Procter and Gamble $PG is one of the stocks in my portfolio. Their annual meeting is coming up on 10/8/2013. ProxyDemocracy.org had collected the votes of three funds when I checked on 10/1/2013. I voted with management 60% of the time. View Proxy Statement.
Warning: Be sure to vote each item on the proxy. Any items left blank are voted in favor of management’s recommendations. (See Broken Windows & Proxy Vote Rigging – Both Invite More Serious Crime)
It stands to reason that CEOs at mega-cap companies would be paid, on average, more than those at mid-caps. However, more than 50% more seems unreasonable. That sense was reinforced by an observation by GMIRatings that PG does not appear to limit long-term CEO pay incentives to above-median performance against a peer group. For these reasons, I voted against the pay plan and against all members of the compensation committee, since they recommended the plan to the full board. Compensation committee members included:
- W. James McNerney, Jr., Chair
- Kenneth I. Chenault
- Scott D. Cook
- Margaret C. Whitman
- Mary Agnes Wilderotter
I am concerned that seven board members are CEOs. Can they really devote the time necessary to be good board members of PG? Another concern is that four of our directors have served for more than 10 years. Should they really be considered independent? Despite these concerns, they didn’t impact my vote.
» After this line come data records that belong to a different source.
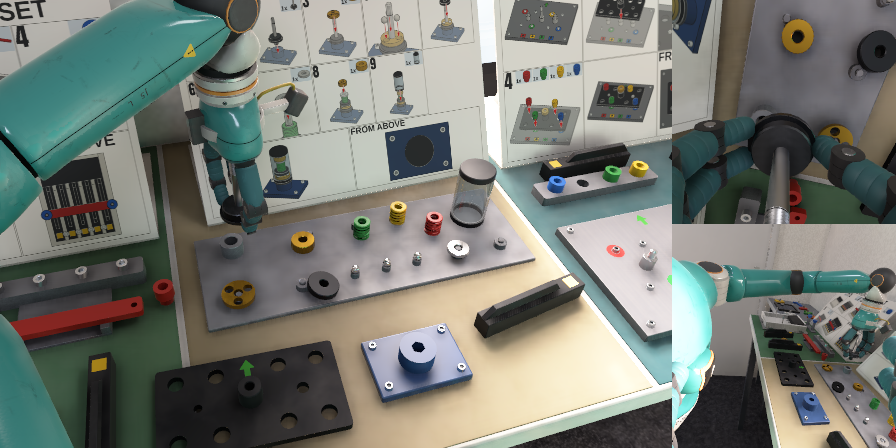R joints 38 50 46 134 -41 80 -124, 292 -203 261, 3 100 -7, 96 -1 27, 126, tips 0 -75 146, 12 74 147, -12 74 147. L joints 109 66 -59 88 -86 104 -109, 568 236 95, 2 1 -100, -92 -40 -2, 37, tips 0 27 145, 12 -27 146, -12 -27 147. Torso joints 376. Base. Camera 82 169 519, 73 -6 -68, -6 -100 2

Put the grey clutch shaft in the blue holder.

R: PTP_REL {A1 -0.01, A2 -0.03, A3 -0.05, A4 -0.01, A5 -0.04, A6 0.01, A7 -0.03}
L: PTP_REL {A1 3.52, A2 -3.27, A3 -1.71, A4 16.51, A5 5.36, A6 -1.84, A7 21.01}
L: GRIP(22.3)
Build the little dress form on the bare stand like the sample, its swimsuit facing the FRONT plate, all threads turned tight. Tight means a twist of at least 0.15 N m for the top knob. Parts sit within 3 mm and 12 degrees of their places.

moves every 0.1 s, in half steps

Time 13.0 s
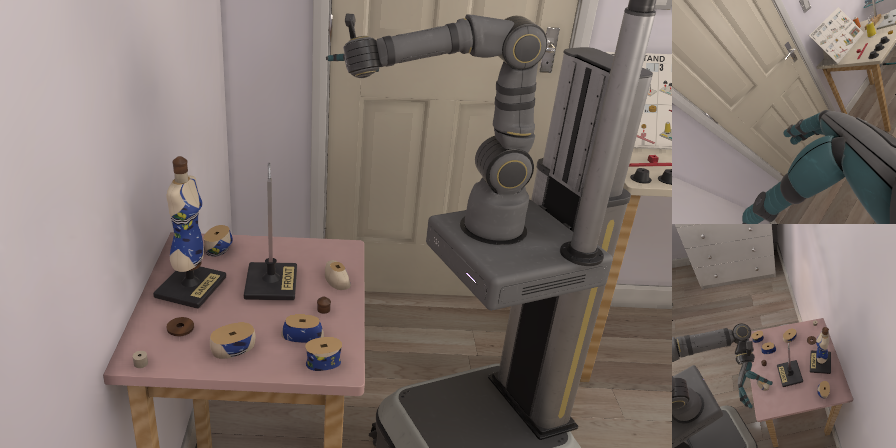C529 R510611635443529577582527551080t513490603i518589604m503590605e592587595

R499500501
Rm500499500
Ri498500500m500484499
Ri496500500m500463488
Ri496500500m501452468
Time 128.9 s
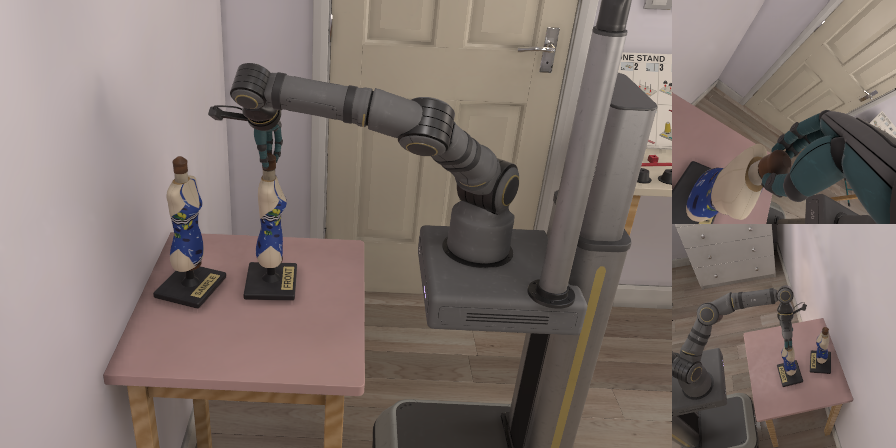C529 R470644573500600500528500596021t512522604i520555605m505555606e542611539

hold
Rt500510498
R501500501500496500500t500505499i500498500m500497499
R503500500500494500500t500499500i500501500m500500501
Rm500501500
With regard to other proposals:
- Ratify Auditor – I voted for this proposal and will vote against such ratification only in highly unusual circumstances.
- Reduce Supermajority Vote Requirements – At my recommendation, my wife submitted a proposal to request that our board take the steps necessary so that each shareholder voting requirement in our charter and bylaws that calls for a greater than simple majority vote be changed to require a majority of the votes cast for and against such proposals. The vote was 59% in favor, 41% opposed. Although the proxy says these recommended changes “are the result of the Board’s ongoing review of our corporate governance principles,” I think victory of our proposal last year has something to do with this item. Of course, I voted in favor of it.
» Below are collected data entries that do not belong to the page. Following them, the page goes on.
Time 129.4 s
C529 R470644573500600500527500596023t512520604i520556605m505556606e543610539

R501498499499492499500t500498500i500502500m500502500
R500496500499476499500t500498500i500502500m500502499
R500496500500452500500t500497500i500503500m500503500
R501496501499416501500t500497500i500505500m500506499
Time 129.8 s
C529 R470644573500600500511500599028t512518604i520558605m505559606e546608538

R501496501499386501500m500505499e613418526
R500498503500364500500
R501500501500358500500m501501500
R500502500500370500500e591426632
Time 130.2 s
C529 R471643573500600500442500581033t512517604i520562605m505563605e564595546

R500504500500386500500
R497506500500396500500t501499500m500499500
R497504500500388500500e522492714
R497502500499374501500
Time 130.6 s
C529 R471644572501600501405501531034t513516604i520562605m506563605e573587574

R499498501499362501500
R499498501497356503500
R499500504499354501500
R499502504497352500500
- Approve Non-Employuee Director Omnibus Stock Plan – I voted in favor of the plan, which isn’t dilutive and helps align director interests with those of shareowners.
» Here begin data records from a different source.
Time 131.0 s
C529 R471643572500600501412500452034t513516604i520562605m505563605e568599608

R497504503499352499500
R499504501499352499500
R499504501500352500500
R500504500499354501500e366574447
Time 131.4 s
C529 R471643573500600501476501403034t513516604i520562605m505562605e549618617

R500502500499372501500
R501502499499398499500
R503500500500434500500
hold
How I voted (CorpGov) below:
|1a||Elect Director Angela F. Braly||For||For||For||For|
|1b||Elect Director Kenneth I. Chenault||Against||For||Against||For|
|1c||Elect Director Scott D. Cook||Against||For||For||For|
|1d||Elect Director Susan Desmond-Hellmann||For||For||For||For|
|1e||Elect Director A.G. Lafley||For||For||Against||For|
|1f||Elect Director Terry J. Lundgren||For||For||Against||For|
|1g||Elect Director W. James McNerney, Jr.||Against||For||Against||For|
|1h||Elect Director Margaret C. Whitman||Against||For||Against||For|
|1i||Elect Director Mary Agnes Wilderotter||Against||For||Against||For|
|1j||Elect Director Patricia A. Woertz||For||For||For||For|
|1k||Elect Director Ernesto Zedillo||For||For||For||For|
|3||Reduce Supermajority Vote Requirement||For||For||For||For|
|4||Approve Non-Employee Director Omnibus Stock Plan||For||For||For||Against|
|5||Advisory Vote to Ratify Named Executive Officers’ Compensation||Against||For||Against||For|
Pursuant to regulations issued by the SEC, to be considered for inclusion in the Company’s proxy statement for presentation at that meeting, all shareholder proposals must be received by the Company on or before the close of business on April 25, 2014. Any such proposals should be sent to The Procter & Gamble Company, c/o Secretary, One Procter & Gamble Plaza, Cincinnati, OH 45202-3315.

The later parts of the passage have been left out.